I definitely think a scenario-based game could benefit your learners, Josh—but I also agree with Nick Elkins that your learners would be better off with a focus on overall customer service, instead of "spot the secret shopper." Since the point of the secret shopper is to evaluate your retail employee's ability to provide excellent customer service while demonstrating knowledge of whatever it is they are selling, you could structure it this way:

  • Have a series of "callers" that the learner can choose from—they'll deal with all of them eventually, but giving them the option of where to start and where to go next helps with motivation.
  • The learner then gets a set of 3 things that they can choose to say as a greeting to the customer/caller.
  • When the learner makes a choice, the caller's reaction changes and they respond—if they choose something really wrong, then you can use it as an opportunity to spot-check and provide remedial information before they try again.
  • Repeat that cycle for the duration of your call/customer interaction, maybe even add some sort of a point system/status meter with achievements that can be unlocked.
  • After all of the customers are complete, then ask the learner to identify which caller(s) were a secret shopper—it shouldn't be obvious, since part of the secret shopper's job is to be inconspicuous.

If you want to go into greater detail about what a secret shopper's role is, you can go into greater detail at this point. But I think focusing on trying to pick out a secret shopper defeats the purpose of the secret shopper program in your overall customer service strategy.

Best of luck!

Dave Ferguson

I tend to agree with the idea that delivering quality customer service is the (likely) goal, as opposed to spotting a secret shopper (who I assume is working for your organization, rather than a competitor).

Still it seems from your explanation that the people taking the customer calls are aware that there are secret shoppers (by whatever term) and that the role of such shoppers is a quality-assurance one.

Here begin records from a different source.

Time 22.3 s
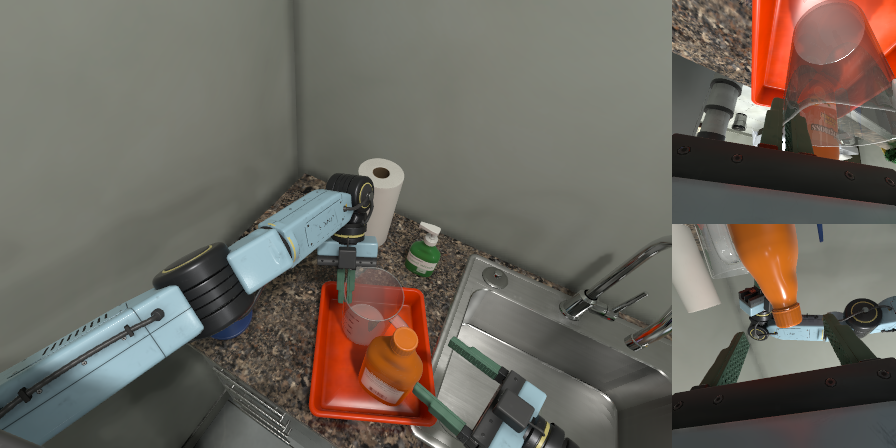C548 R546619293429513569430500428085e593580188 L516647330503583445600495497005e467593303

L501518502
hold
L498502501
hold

The next question goes beyond delivery of training but relates to it: how does the organization use the secret-shopper data? Do people get in trouble, or is there a genuine effort to provide timely, specific, actionable feedback?

You might follow the excellent scenario-based approach (regardless of who's asking the questions) with an explanation / demonstration of feedback and consequences in general ("here's how and what we hear from customers") and as a result of the secret-shopping.

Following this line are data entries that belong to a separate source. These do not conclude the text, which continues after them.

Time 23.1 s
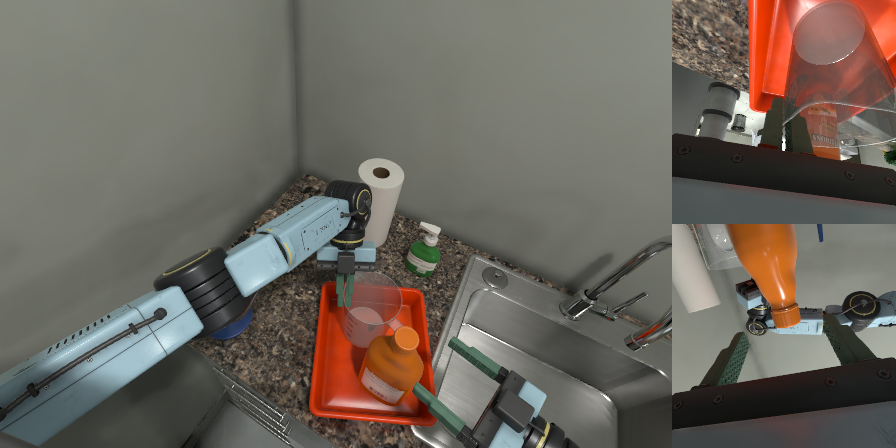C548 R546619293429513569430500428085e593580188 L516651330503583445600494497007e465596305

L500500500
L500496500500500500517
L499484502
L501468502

That could come via follow-ons (Customer Angela later filled in the online survey... Customer Dan was contacted by marketing... Customer Ilona was actually a secret shopper) or even another batch of scenarios in which the learner sees/hears "someone else's" responses, perhaps rates/comments on their appropriateness, and then sees either the actual-customer or secret-shopper's own opinion of the exchange.

That could be especially good if you have cases where response ABC is businesslike and accurate in terms of content but the delivery or transaction could fall short on some customer-service level, or cases where errors are made because someone relies on memory instead of on procedures, references, or other guidance.